Так мы и просидели в полной тишине, слушая дыхание друг друга. Сам не понимаю, как отключился от усталости, скорее эмоциональной, чем физической. Проснулся, открыл глаза и нашел себя лежащего у Ники на коленях, укрытого ее одеялом, а моя Лисичка облизывает пальцы, доедая пироженное.
— Доктор сказал, что как только придут мои анализы, отпустит нас домой, — сообщает Ника. Спросонья блуждаю глазами по палате, но подниматься не хочу — мне так хорошо рядом с ней.
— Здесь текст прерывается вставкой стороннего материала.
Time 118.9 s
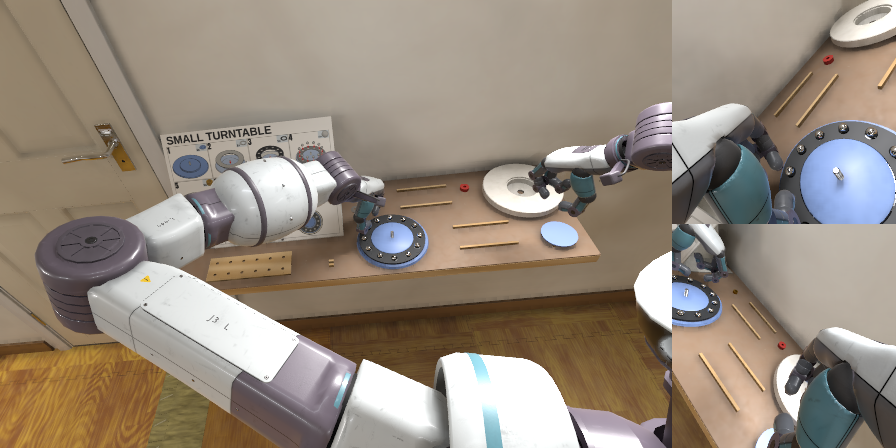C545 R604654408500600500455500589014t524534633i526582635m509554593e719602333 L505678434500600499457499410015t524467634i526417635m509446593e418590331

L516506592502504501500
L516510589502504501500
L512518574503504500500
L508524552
И улыбаюсь, замечая, что мои цветы стоят в вазе, а кольца на тумбе нет, но и нет на ее пальце.
— Я хочу к маме на пару недель, без тебя, а потом ты меня заберешь, — почти приказывает моя Лисичка. Ох, никогда не был подкаблучником, а сейчас улыбаюсь как идиот. Я отвезу ее к родителям, как раз будет время разобраться с Черкасовым.
Эпилог
Марк
Время не стоит на месте, оно несётся на полной скорости, а иногда хочется немного притормозить и остаться в мгновении, где ты был счастлив. Жизнь — странная штука, она непредсказуема, когда ты думаешь, что все сложилось и тебя уже невозможно удивить, то она преподносит очередной, не всегда приятный сюрприз.
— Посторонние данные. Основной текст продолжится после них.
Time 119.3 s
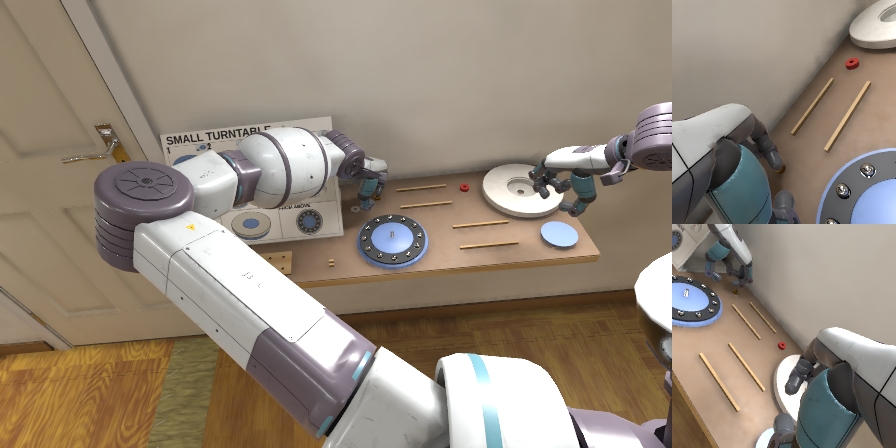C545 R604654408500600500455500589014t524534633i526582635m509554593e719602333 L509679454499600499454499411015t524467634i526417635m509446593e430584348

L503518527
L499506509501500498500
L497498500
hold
Из вот таких жизненных ударов и черных полос состоит опыт. Счастье ценнее и слаще, когда ты в него уже не веришь, а цену любви мы узнаем только через боль и разлуку. Я люблю мою Лисичку и готов кричать об этом двадцать четыре часа в сутки, только слова ничего не значат и ничего не стоят. днажды своим поступком я уже показал недоверие к моей женщине и теперь должен разбить голову, но доказать моей жене, что я ее люблю, доверяю и никогда не оставлю. Мне плевать, если на это уйдут годы или даже вся жизнь, главное, чтобы Вероника была рядом.
Когда моей жене уже ничего не грозило, пришло время разобраться с Черкасовым. Я все думал, как это сделать без ущерба для себя. Хотелось зверствовать и жестоко наказывать того, кто разрушил мою жизнь. Я, конечно, сам виноват, но с подачи Черкасова. Вспомнились слова Аронова о моей импульсивности, и сукин сын прав! Тысячу раз прав! У меня Вероника и ребенок. Наворочу дел, неизвестно, как это обернется, а я нужен своей женщине и ребенку. Поэтому я готовился, пытаясь отключить эмоции. Только холодный расчет!